Thabiso Rulashe, Strategic & Market Intelligence Manager at Santam
But strong strides are being made
The insurance industry is still in its infancy when it comes to most environmental, social and governance (ESG) concerns. While there’s much work to be done, the two are a marriage made to last for insurance to meet its mandate to make a meaningful contribution to people’s lives. Right now, it’s about embedding a strong ESG framework and agenda, and working with all stakeholders, in particular the regulator and reinsurers.
The management of risk has always been a cornerstone of insurance. Insurers have always viewed strong governance as a key part of understanding and pricing of risk. Managing stakeholders’ expectations has and continues to be a key element in doing business. However, in the last 24 months, Covid-19 and the 2021 United Nations Climate Change Conference (COP26) really brought ESG to the fore (accelerated), especially in terms of people management, climate change and regulatory requirements.
In some ways, the insurance industry is quite advanced, but in others, the industry is in its infancy – especially in terms of its response to climate change and biodiversity loss. There’s a lot of understanding that needs to come around the ‘E’ of ESG, especially.
In South Africa, where the broader ESG landscape is in its elementary stages, a balanced approach is best. Some choices are obvious – for example, taking a business off the books that participate in criminal activities. Other incidents are far less obvious, for example, opting to exclude companies that deal in fossil fuels.

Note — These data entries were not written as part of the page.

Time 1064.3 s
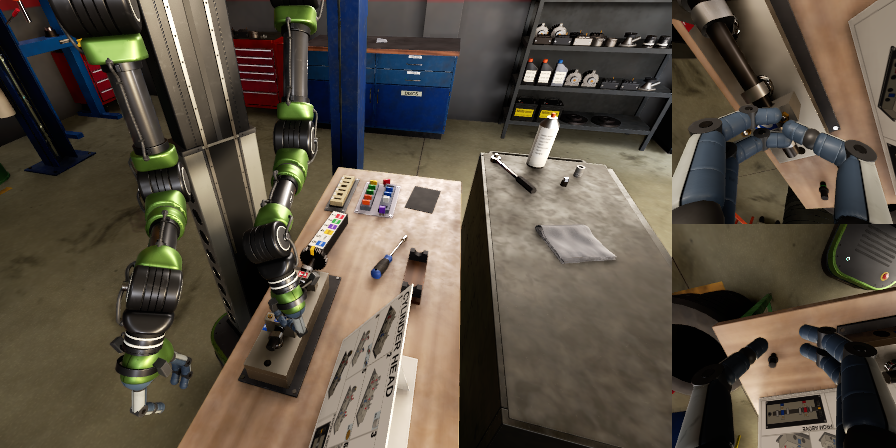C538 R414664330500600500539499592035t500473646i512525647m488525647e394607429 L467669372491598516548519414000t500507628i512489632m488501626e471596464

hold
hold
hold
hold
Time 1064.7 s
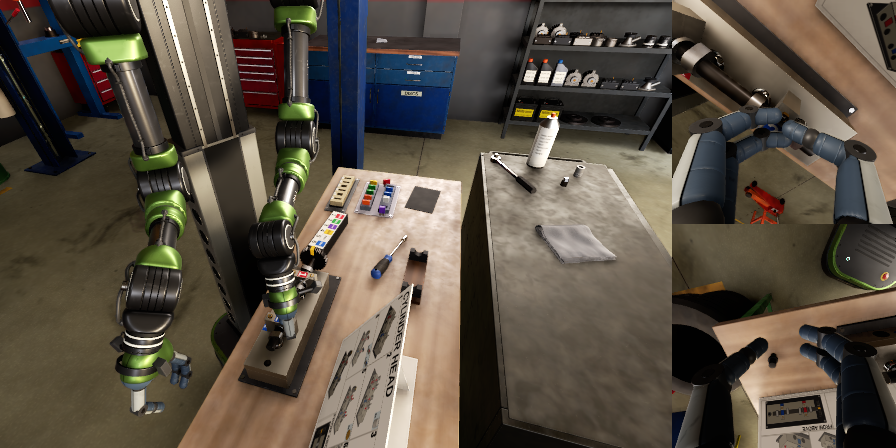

It’s a difficult call to say you won’t support these companies because South Africa is in dire need of energy and by excluding fossil fuel producers, you’re potentially jeopardising the economy – and people’s lives and livelihoods. I think it’s important that insurers take a measured approach. Insurers, at the heart of it, are risk managers, so should guide their clients on the journey to improve their risk behaviour.
Can ESG oversights cause losses to businesses?
From reputational and talent risk to financial risk, ESG impacts can be extremely costly. A lack of governance in an organisation may be indicative it doesn’t take other aspects seriously. In an age where employees want to work for businesses that take care of society and the environment, this could mean top talent chooses other opportunities.
Expertise makes it possible
Behind every modern marvel is a team of experts who take innovation to the next level. In insurance, having
a risk solutions partner that understands your business the way you do is crucial to protect it.
Santam is an authorised financial services provider (licence number 3416).
On the other side, ESG-led companies should benefit from better pricing, they’re taking a holistic view in terms of how they can better manage their risk. This behaviour should be incentivised. We’re not there yet but, maybe one day, hybrid car manufacturers and eco-efficient building developers could receive cheaper premiums. During Covid-19, people who didn’t drive a lot could apply for reduced premiums. Their risk reduced and so did their carbon emissions. Their policies were changed accordingly. So, this kind of principle should apply.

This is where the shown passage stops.